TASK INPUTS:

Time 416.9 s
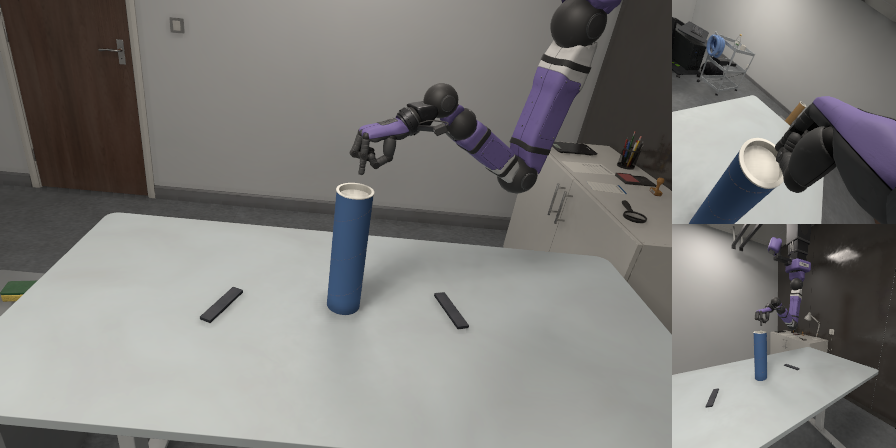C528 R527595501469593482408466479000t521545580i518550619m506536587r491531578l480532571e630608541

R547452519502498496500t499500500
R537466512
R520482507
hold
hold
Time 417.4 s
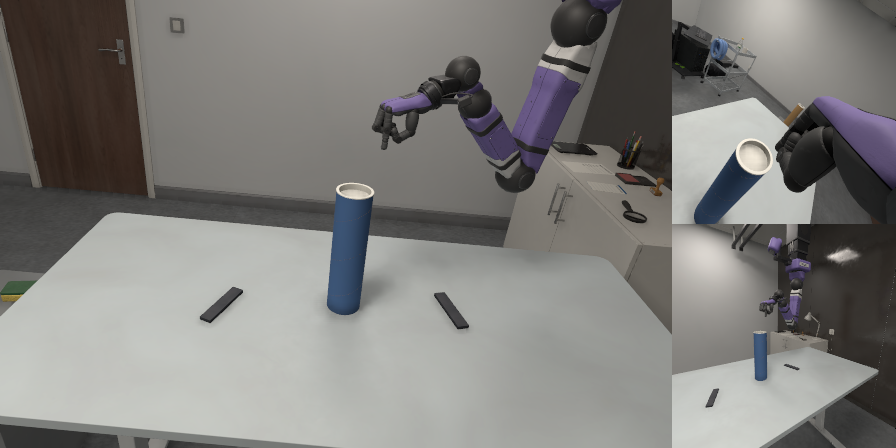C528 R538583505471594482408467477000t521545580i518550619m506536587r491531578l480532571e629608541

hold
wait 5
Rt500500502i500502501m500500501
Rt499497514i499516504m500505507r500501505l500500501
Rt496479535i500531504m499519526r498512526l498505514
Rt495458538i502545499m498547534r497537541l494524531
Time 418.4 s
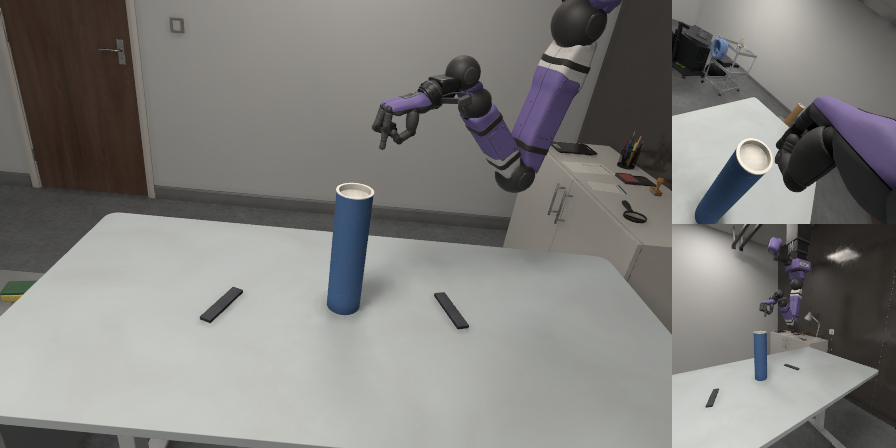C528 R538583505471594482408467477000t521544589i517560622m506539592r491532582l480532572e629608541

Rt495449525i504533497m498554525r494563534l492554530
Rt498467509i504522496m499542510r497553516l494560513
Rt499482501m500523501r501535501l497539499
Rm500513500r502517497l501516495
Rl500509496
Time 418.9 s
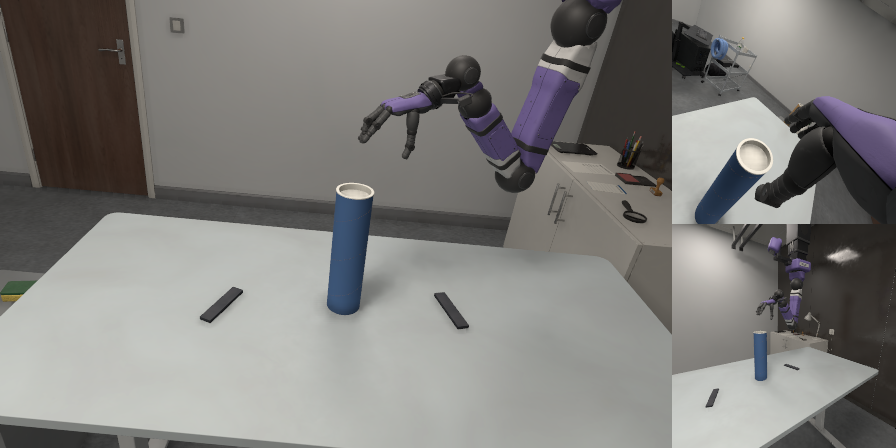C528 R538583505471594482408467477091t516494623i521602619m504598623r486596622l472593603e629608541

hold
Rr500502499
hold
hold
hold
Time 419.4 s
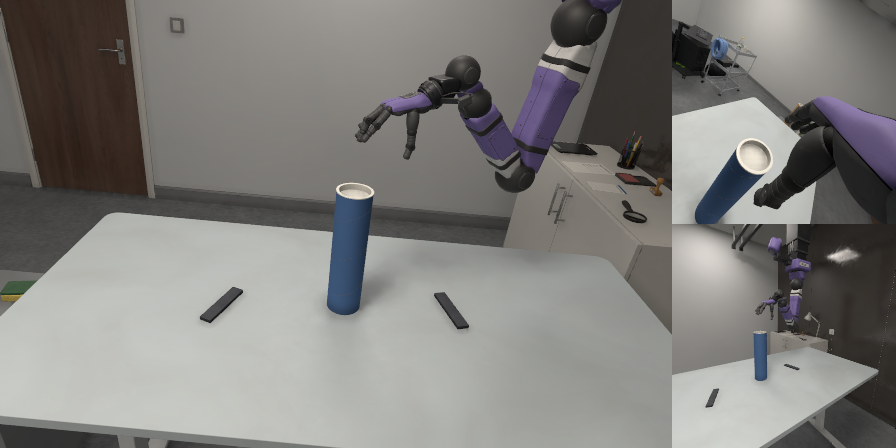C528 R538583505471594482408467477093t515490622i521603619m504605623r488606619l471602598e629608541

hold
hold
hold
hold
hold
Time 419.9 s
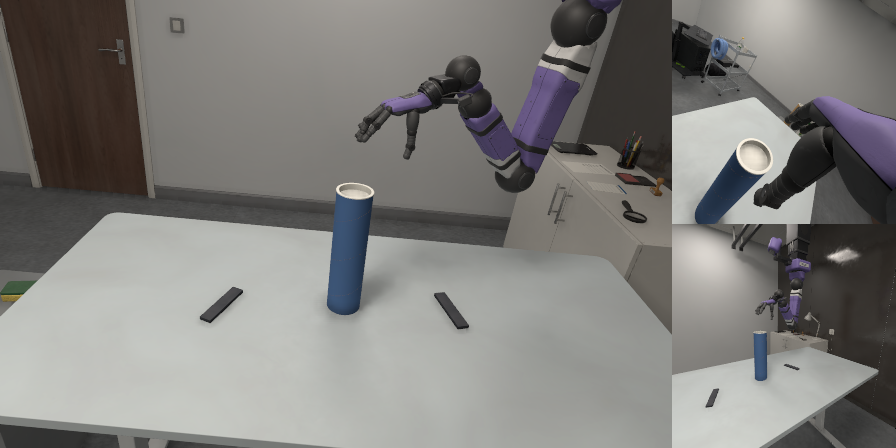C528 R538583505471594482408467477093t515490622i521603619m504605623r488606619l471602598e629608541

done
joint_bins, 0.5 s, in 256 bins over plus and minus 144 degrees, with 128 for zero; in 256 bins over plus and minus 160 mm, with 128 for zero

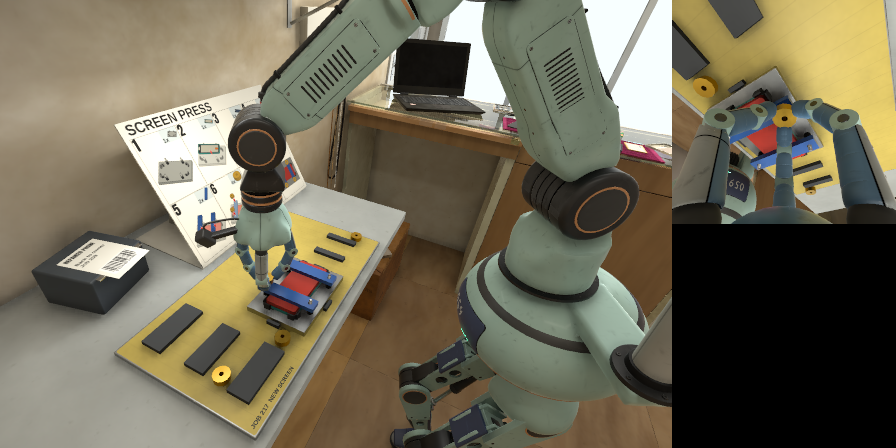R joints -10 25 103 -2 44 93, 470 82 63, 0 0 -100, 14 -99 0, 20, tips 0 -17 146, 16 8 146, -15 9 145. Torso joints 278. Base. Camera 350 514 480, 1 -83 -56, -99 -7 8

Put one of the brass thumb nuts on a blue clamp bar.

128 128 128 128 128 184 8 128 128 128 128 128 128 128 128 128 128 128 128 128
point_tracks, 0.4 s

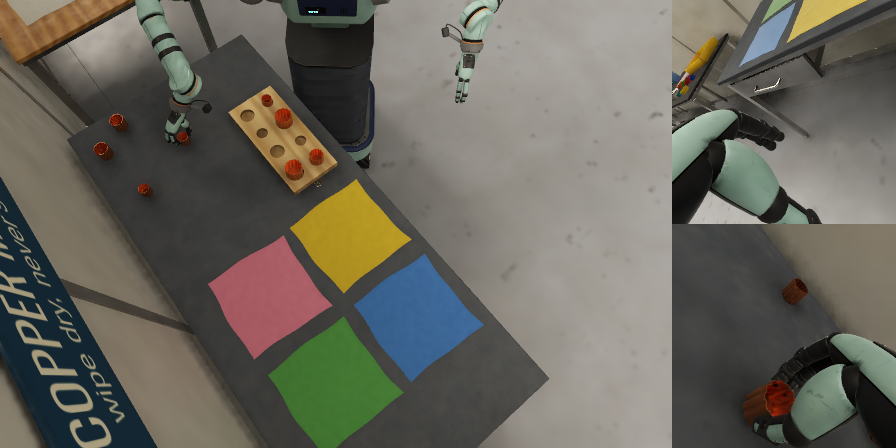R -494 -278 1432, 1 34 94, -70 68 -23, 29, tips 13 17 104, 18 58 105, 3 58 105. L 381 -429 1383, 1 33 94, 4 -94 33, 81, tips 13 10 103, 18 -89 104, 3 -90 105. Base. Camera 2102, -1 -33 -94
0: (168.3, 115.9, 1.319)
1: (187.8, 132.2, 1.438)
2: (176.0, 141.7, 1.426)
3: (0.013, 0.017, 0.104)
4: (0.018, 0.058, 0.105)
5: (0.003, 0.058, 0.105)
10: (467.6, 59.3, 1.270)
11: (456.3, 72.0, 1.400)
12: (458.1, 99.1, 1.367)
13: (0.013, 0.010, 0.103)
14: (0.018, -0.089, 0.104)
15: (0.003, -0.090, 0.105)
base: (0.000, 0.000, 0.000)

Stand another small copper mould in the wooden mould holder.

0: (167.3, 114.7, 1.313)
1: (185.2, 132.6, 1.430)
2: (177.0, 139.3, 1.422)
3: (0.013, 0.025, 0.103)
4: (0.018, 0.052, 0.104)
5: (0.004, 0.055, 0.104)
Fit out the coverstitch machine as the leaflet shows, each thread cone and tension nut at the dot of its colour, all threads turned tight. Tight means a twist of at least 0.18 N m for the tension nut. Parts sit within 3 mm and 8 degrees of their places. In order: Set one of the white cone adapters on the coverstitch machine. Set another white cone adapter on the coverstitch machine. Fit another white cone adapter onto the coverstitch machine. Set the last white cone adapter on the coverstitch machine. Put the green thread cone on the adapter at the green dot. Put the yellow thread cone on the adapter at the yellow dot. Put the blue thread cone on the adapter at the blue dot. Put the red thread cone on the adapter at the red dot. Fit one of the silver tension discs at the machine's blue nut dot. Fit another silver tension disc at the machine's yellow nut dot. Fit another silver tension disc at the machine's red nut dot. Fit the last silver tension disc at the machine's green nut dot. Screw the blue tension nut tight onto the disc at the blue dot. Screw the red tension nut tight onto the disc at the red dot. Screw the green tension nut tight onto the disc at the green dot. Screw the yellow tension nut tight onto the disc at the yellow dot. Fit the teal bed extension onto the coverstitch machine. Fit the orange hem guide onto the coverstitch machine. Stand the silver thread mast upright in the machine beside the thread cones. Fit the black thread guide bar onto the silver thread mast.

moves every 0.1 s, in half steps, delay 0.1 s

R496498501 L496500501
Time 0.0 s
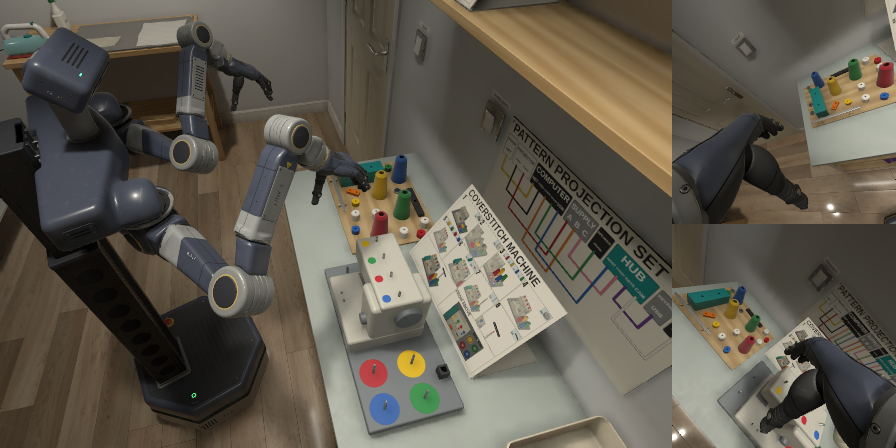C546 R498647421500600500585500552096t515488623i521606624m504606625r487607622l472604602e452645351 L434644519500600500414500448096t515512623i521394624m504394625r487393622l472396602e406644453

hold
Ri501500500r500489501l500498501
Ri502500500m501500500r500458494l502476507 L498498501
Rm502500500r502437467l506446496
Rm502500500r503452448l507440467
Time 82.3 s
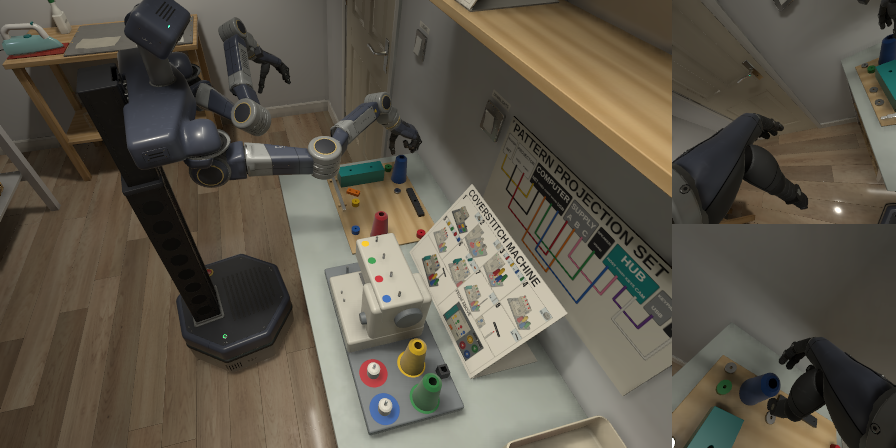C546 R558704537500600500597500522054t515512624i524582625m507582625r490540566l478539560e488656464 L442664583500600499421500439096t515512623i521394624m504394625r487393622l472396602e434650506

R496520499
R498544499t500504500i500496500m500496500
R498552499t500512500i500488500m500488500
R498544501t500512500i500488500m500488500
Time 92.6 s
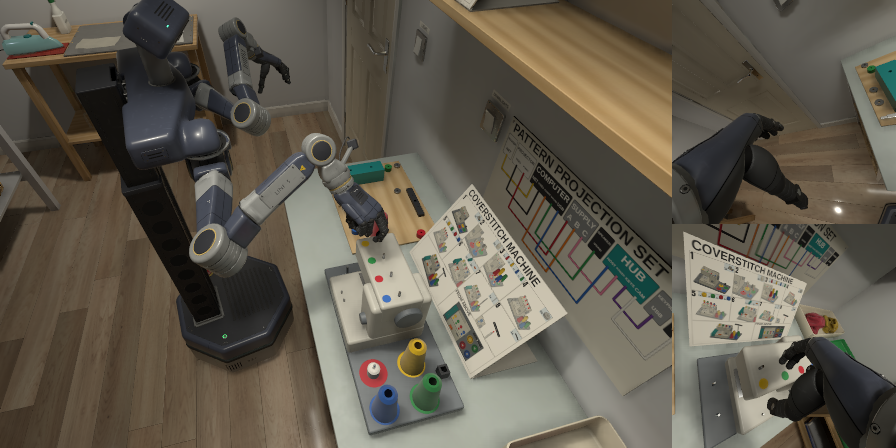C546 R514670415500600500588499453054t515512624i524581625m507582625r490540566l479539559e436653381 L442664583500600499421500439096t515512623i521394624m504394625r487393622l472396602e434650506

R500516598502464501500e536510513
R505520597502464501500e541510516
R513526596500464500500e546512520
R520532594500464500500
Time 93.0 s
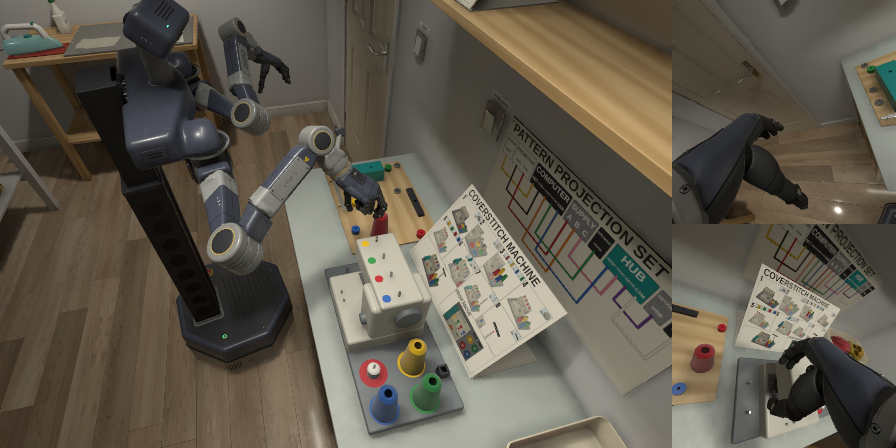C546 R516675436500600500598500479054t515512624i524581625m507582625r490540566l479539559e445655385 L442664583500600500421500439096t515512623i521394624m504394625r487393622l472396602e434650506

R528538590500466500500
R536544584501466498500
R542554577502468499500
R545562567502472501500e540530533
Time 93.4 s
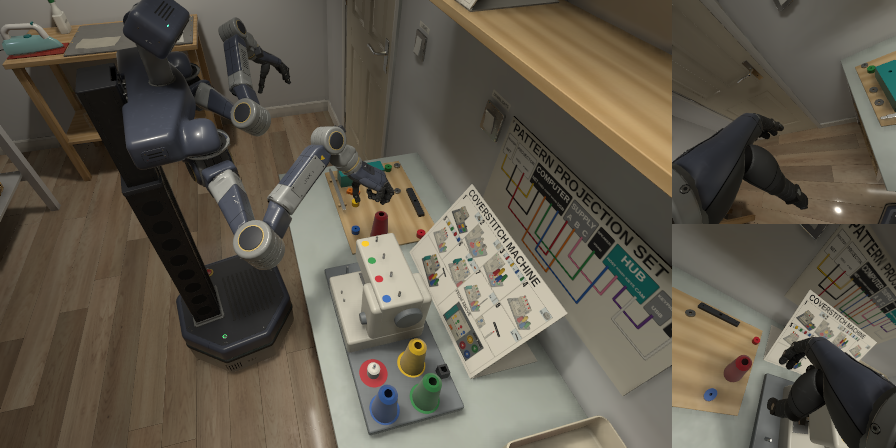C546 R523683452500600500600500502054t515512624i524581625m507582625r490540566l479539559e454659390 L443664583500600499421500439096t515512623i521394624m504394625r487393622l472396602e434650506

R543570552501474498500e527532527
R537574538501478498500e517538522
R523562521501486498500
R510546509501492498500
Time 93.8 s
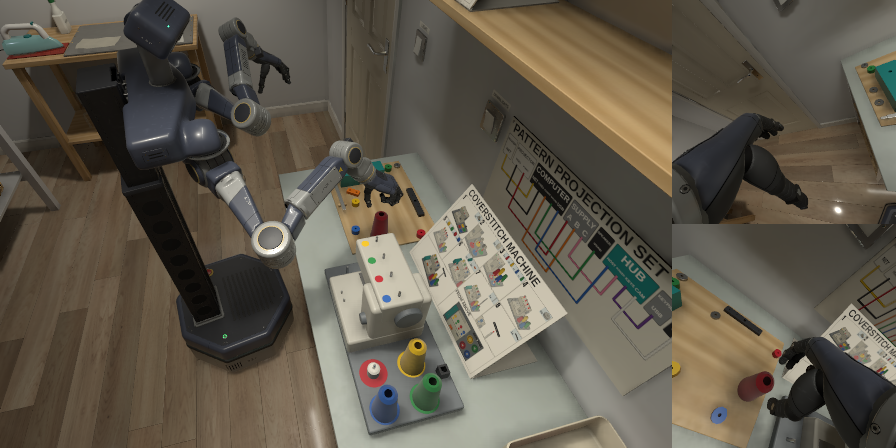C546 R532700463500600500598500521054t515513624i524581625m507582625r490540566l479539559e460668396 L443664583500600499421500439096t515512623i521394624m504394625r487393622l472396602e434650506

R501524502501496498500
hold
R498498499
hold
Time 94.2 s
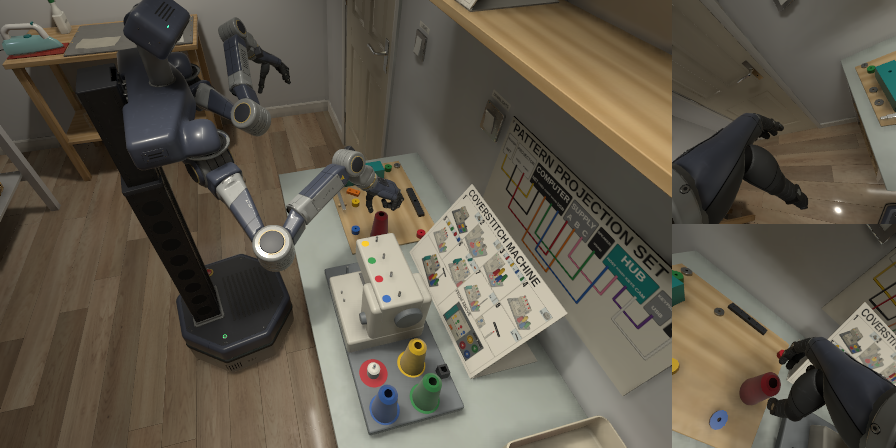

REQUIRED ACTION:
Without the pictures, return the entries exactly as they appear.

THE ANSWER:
Time 416.9 s
C528 R527595501469593482408466479000t521545580i518550619m506536587r491531578l480532571e630608541

R547452519502498496500t499500500
R537466512
R520482507
hold
hold
Time 417.4 s
C528 R538583505471594482408467477000t521545580i518550619m506536587r491531578l480532571e629608541

hold
wait 5
Rt500500502i500502501m500500501
Rt499497514i499516504m500505507r500501505l500500501
Rt496479535i500531504m499519526r498512526l498505514
Rt495458538i502545499m498547534r497537541l494524531
Time 418.4 s
C528 R538583505471594482408467477000t521544589i517560622m506539592r491532582l480532572e629608541

Rt495449525i504533497m498554525r494563534l492554530
Rt498467509i504522496m499542510r497553516l494560513
Rt499482501m500523501r501535501l497539499
Rm500513500r502517497l501516495
Rl500509496
Time 418.9 s
C528 R538583505471594482408467477091t516494623i521602619m504598623r486596622l472593603e629608541

hold
Rr500502499
hold
hold
hold
Time 419.4 s
C528 R538583505471594482408467477093t515490622i521603619m504605623r488606619l471602598e629608541

hold
hold
hold
hold
hold
Time 419.9 s
C528 R538583505471594482408467477093t515490622i521603619m504605623r488606619l471602598e629608541

done
joint_bins, 0.5 s, in 256 bins over plus and minus 144 degrees, with 128 for zero; in 256 bins over plus and minus 160 mm, with 128 for zero

R joints -10 25 103 -2 44 93, 470 82 63, 0 0 -100, 14 -99 0, 20, tips 0 -17 146, 16 8 146, -15 9 145. Torso joints 278. Base. Camera 350 514 480, 1 -83 -56, -99 -7 8

Put one of the brass thumb nuts on a blue clamp bar.

128 128 128 128 128 184 8 128 128 128 128 128 128 128 128 128 128 128 128 128
point_tracks, 0.4 s

R -494 -278 1432, 1 34 94, -70 68 -23, 29, tips 13 17 104, 18 58 105, 3 58 105. L 381 -429 1383, 1 33 94, 4 -94 33, 81, tips 13 10 103, 18 -89 104, 3 -90 105. Base. Camera 2102, -1 -33 -94
0: (168.3, 115.9, 1.319)
1: (187.8, 132.2, 1.438)
2: (176.0, 141.7, 1.426)
3: (0.013, 0.017, 0.104)
4: (0.018, 0.058, 0.105)
5: (0.003, 0.058, 0.105)
10: (467.6, 59.3, 1.270)
11: (456.3, 72.0, 1.400)
12: (458.1, 99.1, 1.367)
13: (0.013, 0.010, 0.103)
14: (0.018, -0.089, 0.104)
15: (0.003, -0.090, 0.105)
base: (0.000, 0.000, 0.000)

Stand another small copper mould in the wooden mould holder.

0: (167.3, 114.7, 1.313)
1: (185.2, 132.6, 1.430)
2: (177.0, 139.3, 1.422)
3: (0.013, 0.025, 0.103)
4: (0.018, 0.052, 0.104)
5: (0.004, 0.055, 0.104)
Fit out the coverstitch machine as the leaflet shows, each thread cone and tension nut at the dot of its colour, all threads turned tight. Tight means a twist of at least 0.18 N m for the tension nut. Parts sit within 3 mm and 8 degrees of their places. In order: Set one of the white cone adapters on the coverstitch machine. Set another white cone adapter on the coverstitch machine. Fit another white cone adapter onto the coverstitch machine. Set the last white cone adapter on the coverstitch machine. Put the green thread cone on the adapter at the green dot. Put the yellow thread cone on the adapter at the yellow dot. Put the blue thread cone on the adapter at the blue dot. Put the red thread cone on the adapter at the red dot. Fit one of the silver tension discs at the machine's blue nut dot. Fit another silver tension disc at the machine's yellow nut dot. Fit another silver tension disc at the machine's red nut dot. Fit the last silver tension disc at the machine's green nut dot. Screw the blue tension nut tight onto the disc at the blue dot. Screw the red tension nut tight onto the disc at the red dot. Screw the green tension nut tight onto the disc at the green dot. Screw the yellow tension nut tight onto the disc at the yellow dot. Fit the teal bed extension onto the coverstitch machine. Fit the orange hem guide onto the coverstitch machine. Stand the silver thread mast upright in the machine beside the thread cones. Fit the black thread guide bar onto the silver thread mast.

moves every 0.1 s, in half steps, delay 0.1 s

R496498501 L496500501
Time 0.0 s
C546 R498647421500600500585500552096t515488623i521606624m504606625r487607622l472604602e452645351 L434644519500600500414500448096t515512623i521394624m504394625r487393622l472396602e406644453

hold
Ri501500500r500489501l500498501
Ri502500500m501500500r500458494l502476507 L498498501
Rm502500500r502437467l506446496
Rm502500500r503452448l507440467
Time 82.3 s
C546 R558704537500600500597500522054t515512624i524582625m507582625r490540566l478539560e488656464 L442664583500600499421500439096t515512623i521394624m504394625r487393622l472396602e434650506

R496520499
R498544499t500504500i500496500m500496500
R498552499t500512500i500488500m500488500
R498544501t500512500i500488500m500488500
Time 92.6 s
C546 R514670415500600500588499453054t515512624i524581625m507582625r490540566l479539559e436653381 L442664583500600499421500439096t515512623i521394624m504394625r487393622l472396602e434650506

R500516598502464501500e536510513
R505520597502464501500e541510516
R513526596500464500500e546512520
R520532594500464500500
Time 93.0 s
C546 R516675436500600500598500479054t515512624i524581625m507582625r490540566l479539559e445655385 L442664583500600500421500439096t515512623i521394624m504394625r487393622l472396602e434650506

R528538590500466500500
R536544584501466498500
R542554577502468499500
R545562567502472501500e540530533
Time 93.4 s
C546 R523683452500600500600500502054t515512624i524581625m507582625r490540566l479539559e454659390 L443664583500600499421500439096t515512623i521394624m504394625r487393622l472396602e434650506

R543570552501474498500e527532527
R537574538501478498500e517538522
R523562521501486498500
R510546509501492498500
Time 93.8 s
C546 R532700463500600500598500521054t515513624i524581625m507582625r490540566l479539559e460668396 L443664583500600499421500439096t515512623i521394624m504394625r487393622l472396602e434650506

R501524502501496498500
hold
R498498499
hold
Time 94.2 s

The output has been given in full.